Las relaciones entre jueces y abogados fuera del ámbito procesal a menudo generan dudas. En EEUU se cuestionó la imparcialidad de un juez por tener de amigo en Facebook a un abogado que es parte en un proceso sobre el que el magistrado debe decidir. En España, una sentencia rechazó que se pueda recusar a un juez o que sea motivo de abstención el hecho de que haya pinchado en ‘me gusta’ en una publicación de una de las partes.

Algunas conclusiones del informe de la Abogacía

  • La Abogacía considera que para que existan unas relaciones fluidas entre jueces y abogados es necesario un conocimiento mutuo.

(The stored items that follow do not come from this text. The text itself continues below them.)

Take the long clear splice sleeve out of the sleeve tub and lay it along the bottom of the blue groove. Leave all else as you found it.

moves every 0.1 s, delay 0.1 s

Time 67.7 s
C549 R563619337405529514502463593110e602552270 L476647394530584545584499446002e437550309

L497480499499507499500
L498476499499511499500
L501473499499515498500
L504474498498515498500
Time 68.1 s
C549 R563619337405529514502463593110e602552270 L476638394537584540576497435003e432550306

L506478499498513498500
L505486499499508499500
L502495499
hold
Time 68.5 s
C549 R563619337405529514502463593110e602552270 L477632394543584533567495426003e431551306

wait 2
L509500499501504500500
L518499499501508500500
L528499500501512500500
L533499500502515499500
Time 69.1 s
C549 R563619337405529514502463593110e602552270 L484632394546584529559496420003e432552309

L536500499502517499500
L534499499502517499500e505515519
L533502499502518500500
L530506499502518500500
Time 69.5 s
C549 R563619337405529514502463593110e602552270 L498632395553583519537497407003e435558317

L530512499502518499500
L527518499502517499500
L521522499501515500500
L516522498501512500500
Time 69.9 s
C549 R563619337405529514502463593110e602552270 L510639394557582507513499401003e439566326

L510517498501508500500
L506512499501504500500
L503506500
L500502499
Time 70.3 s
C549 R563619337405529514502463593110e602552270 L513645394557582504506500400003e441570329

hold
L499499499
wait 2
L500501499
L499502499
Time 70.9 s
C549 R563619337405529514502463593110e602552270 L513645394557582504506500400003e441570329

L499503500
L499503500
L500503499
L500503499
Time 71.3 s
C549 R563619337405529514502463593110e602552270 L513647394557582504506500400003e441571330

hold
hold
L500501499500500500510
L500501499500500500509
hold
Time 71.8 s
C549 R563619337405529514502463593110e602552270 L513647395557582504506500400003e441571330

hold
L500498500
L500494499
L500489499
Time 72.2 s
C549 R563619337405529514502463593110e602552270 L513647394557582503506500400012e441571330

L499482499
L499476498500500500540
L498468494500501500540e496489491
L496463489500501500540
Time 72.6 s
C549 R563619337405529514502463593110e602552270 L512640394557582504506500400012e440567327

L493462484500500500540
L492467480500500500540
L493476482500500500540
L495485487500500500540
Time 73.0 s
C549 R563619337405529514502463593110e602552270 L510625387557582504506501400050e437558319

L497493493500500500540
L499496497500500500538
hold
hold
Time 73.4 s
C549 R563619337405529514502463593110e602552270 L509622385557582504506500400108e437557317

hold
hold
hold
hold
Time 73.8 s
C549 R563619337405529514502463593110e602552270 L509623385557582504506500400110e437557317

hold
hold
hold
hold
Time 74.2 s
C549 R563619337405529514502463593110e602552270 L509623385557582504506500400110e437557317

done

  • Los abogados de renombre, considerados “primeros espadas”, pueden llegar a tener un trato más cercano y directo con los jueces, pero no sucede lo mismo con los demás.
  • Ante la ausencia de una regulación expresa, las reuniones o contactos informales entre ambos son muy poco frecuentes y cuando se producen son poco útiles.
  • Una consecuencia directa de esta laguna legal es que muchos jueces se sienten incómodos con este tipo de reuniones.
  • En países como Francia, Italia y en cierta medida en Alemania no quieren arriesgarse ante la opinión pública llevando a cabo cualquier movimiento legislativo que pudiera poner en entredicho el principio de imparcialidad.
  • En el sistema anglosajón es más frecuente la comunicación entre jueces y abogados sin que, por ello, sufra el principio de imparcialidad.